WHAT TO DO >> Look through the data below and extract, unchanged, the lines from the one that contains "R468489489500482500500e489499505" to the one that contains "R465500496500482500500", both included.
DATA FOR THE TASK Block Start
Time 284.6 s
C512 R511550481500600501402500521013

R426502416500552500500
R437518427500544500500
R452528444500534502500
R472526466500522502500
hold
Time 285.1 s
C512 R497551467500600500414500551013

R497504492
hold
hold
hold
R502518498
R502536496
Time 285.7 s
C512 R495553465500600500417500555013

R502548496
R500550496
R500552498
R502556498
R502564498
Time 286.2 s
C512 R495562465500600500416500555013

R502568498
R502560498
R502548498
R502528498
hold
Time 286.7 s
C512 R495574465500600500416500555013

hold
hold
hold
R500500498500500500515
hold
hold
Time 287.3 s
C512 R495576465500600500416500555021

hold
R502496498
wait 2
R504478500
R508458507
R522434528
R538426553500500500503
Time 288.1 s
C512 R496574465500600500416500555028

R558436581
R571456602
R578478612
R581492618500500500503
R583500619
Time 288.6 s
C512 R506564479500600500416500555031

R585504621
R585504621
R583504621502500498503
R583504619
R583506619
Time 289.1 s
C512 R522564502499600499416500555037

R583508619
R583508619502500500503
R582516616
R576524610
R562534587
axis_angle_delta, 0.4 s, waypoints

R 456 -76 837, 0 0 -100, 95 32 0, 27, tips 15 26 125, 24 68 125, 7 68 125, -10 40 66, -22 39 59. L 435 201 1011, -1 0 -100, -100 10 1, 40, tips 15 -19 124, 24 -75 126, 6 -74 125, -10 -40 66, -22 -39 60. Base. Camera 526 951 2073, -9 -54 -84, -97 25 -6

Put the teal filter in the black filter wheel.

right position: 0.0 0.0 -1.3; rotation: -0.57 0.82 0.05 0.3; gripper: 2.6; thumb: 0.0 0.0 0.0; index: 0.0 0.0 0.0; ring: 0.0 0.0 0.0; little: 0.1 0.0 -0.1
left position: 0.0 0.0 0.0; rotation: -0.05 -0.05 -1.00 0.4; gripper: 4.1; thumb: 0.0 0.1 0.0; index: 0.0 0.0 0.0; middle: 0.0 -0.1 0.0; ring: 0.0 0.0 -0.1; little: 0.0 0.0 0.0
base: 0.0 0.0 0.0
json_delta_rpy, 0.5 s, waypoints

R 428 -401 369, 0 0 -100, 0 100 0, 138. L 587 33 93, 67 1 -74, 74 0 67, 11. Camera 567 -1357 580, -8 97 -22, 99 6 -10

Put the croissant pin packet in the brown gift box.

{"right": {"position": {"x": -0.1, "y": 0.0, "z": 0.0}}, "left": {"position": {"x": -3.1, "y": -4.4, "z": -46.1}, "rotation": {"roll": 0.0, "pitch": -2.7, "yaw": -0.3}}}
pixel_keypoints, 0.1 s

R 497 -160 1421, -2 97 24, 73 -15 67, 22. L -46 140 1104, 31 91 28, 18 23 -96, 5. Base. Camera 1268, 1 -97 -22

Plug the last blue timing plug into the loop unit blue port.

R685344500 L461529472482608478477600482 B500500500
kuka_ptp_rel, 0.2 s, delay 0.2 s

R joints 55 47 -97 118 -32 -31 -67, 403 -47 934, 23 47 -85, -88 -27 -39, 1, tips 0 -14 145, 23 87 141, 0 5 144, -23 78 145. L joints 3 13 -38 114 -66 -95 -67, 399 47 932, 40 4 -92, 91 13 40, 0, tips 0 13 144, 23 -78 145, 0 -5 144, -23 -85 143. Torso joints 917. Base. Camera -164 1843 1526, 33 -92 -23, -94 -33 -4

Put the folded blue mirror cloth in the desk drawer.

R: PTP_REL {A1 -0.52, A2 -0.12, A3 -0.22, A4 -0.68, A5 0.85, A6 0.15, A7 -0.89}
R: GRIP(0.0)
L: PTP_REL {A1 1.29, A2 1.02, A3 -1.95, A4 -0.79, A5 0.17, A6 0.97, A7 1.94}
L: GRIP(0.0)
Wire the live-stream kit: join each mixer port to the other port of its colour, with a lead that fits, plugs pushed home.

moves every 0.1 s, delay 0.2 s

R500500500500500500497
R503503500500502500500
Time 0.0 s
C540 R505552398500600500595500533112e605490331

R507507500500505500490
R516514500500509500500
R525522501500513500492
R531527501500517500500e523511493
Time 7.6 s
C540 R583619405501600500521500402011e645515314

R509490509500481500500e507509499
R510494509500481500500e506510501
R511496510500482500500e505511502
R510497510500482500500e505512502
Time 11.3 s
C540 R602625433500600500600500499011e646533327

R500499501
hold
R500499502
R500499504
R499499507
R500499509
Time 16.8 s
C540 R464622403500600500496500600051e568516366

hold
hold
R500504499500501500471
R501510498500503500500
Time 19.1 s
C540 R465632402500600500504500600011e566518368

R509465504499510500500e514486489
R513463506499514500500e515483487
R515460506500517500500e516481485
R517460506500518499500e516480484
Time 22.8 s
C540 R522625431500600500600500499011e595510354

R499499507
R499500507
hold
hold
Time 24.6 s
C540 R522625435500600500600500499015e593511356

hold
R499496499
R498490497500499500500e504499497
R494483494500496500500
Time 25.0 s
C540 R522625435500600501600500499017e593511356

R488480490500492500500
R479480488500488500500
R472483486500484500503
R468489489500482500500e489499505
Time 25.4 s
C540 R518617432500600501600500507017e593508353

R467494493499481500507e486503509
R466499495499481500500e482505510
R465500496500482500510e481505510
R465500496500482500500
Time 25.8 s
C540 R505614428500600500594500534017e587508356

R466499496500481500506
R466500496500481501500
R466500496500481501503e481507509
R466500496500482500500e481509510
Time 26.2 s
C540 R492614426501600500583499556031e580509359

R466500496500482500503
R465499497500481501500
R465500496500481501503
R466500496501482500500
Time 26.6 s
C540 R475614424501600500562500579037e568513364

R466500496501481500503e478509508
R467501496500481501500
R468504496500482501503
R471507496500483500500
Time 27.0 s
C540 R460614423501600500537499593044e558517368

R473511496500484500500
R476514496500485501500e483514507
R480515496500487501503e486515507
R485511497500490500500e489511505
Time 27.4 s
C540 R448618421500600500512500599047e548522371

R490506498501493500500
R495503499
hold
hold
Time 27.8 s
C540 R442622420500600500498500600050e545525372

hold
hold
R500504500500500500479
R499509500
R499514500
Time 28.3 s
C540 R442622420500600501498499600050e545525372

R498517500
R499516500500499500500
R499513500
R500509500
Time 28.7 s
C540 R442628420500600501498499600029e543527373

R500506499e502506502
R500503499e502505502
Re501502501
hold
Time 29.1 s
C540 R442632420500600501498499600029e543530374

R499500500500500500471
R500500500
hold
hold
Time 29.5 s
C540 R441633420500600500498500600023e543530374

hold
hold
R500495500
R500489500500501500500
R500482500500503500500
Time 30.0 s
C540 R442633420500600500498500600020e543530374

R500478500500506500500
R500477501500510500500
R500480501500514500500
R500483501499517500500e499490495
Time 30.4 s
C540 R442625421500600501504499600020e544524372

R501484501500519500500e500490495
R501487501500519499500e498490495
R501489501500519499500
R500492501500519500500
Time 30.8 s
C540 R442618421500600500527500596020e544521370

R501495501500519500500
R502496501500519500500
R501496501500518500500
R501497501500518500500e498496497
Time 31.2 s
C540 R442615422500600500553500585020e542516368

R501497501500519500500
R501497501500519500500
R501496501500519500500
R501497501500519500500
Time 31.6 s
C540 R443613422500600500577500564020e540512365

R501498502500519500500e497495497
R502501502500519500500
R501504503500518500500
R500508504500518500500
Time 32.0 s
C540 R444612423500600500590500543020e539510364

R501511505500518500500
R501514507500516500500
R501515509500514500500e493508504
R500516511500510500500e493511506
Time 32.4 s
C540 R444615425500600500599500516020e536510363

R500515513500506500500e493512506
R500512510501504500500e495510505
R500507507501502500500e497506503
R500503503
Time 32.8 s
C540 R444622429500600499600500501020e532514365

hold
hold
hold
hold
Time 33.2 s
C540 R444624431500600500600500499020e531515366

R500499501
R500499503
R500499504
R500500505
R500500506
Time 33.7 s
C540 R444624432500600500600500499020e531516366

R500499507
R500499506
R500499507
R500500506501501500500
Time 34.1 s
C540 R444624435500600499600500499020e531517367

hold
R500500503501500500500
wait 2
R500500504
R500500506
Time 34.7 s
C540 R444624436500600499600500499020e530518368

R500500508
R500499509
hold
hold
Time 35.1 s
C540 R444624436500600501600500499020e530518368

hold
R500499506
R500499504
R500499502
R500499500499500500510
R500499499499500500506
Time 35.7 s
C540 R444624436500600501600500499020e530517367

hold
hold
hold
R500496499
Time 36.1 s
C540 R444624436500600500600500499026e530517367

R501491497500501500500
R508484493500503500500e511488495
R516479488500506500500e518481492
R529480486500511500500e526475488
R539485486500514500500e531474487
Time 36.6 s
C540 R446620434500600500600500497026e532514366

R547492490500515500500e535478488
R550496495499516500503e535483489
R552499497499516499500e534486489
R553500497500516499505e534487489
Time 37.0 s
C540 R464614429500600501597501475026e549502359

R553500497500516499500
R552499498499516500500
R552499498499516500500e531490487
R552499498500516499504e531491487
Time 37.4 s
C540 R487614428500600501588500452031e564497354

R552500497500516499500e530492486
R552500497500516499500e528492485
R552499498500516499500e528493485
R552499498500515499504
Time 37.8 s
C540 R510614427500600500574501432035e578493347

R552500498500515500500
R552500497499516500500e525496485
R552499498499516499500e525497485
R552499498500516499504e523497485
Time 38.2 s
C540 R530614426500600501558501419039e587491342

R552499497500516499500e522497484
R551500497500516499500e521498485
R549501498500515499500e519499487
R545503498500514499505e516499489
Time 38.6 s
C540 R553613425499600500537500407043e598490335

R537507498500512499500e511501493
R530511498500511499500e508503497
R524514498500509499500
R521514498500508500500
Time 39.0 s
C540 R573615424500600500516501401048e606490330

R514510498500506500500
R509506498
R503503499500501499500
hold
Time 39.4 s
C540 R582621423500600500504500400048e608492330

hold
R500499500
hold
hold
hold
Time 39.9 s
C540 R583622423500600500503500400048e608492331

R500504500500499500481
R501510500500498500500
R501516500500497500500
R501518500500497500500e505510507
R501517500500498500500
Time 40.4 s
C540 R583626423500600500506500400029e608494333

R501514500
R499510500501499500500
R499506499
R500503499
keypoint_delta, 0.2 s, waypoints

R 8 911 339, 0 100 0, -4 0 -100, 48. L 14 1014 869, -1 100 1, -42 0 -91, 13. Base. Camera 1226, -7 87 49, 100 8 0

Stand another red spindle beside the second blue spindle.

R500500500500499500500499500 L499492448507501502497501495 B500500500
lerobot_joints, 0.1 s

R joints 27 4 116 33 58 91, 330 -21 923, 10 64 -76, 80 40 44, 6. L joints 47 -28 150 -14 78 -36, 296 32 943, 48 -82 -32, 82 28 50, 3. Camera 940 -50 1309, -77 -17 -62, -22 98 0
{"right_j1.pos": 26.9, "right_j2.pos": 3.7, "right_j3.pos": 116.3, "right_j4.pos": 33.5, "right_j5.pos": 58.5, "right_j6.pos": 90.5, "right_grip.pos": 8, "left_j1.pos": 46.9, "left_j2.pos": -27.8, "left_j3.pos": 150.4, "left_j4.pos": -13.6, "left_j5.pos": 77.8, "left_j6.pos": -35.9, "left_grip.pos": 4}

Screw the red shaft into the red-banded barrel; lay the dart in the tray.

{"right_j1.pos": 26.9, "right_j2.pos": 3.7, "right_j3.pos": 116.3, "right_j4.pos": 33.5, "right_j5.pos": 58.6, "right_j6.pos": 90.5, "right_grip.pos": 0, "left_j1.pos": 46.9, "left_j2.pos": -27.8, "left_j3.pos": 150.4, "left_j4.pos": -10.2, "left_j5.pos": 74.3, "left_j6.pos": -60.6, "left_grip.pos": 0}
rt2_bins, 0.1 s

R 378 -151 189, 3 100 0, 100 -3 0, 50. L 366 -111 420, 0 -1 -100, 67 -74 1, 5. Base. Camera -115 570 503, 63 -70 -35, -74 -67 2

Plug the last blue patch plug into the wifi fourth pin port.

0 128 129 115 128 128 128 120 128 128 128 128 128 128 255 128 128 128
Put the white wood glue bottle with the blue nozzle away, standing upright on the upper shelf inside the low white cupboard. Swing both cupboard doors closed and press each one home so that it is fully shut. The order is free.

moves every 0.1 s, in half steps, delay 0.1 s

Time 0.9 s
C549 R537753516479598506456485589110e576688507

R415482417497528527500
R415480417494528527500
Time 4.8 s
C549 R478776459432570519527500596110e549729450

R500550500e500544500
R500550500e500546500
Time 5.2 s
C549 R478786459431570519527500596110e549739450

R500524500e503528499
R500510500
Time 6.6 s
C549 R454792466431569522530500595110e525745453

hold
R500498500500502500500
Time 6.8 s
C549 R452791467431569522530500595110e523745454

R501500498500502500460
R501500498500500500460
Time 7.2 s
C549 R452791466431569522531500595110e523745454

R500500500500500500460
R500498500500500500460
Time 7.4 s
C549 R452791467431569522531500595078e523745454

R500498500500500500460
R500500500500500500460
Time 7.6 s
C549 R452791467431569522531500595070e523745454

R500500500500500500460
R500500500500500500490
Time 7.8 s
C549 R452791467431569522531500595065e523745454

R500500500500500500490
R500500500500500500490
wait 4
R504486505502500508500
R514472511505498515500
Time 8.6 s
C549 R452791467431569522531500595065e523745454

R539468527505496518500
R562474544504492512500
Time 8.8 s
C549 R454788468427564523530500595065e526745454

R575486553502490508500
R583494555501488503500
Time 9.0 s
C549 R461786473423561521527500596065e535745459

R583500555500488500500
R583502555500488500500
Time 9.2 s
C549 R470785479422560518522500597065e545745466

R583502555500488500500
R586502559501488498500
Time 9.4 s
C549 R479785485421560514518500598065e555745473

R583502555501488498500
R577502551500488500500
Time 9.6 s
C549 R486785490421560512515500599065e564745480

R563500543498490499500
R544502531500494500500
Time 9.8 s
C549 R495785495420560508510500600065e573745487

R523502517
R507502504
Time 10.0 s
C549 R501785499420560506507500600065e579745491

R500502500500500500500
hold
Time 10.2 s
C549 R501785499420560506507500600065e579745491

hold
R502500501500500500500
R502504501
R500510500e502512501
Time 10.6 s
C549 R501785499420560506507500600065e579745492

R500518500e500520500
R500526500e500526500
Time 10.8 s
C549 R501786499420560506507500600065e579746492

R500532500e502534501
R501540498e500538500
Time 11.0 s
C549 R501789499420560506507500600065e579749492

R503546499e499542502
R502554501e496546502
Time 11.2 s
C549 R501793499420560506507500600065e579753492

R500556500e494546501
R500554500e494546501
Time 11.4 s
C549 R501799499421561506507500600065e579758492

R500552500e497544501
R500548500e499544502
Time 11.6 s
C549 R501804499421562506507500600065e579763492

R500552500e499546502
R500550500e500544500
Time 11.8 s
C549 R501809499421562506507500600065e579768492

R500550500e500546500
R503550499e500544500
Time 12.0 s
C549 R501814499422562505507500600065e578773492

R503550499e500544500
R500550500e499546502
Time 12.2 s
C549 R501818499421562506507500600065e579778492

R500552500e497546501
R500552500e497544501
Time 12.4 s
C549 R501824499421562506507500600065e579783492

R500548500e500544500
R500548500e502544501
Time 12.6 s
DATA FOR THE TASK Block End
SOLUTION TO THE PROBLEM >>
R468489489500482500500e489499505
Time 25.4 s
C540 R518617432500600501600500507017e593508353

R467494493499481500507e486503509
R466499495499481500500e482505510
R465500496500482500510e481505510
R465500496500482500500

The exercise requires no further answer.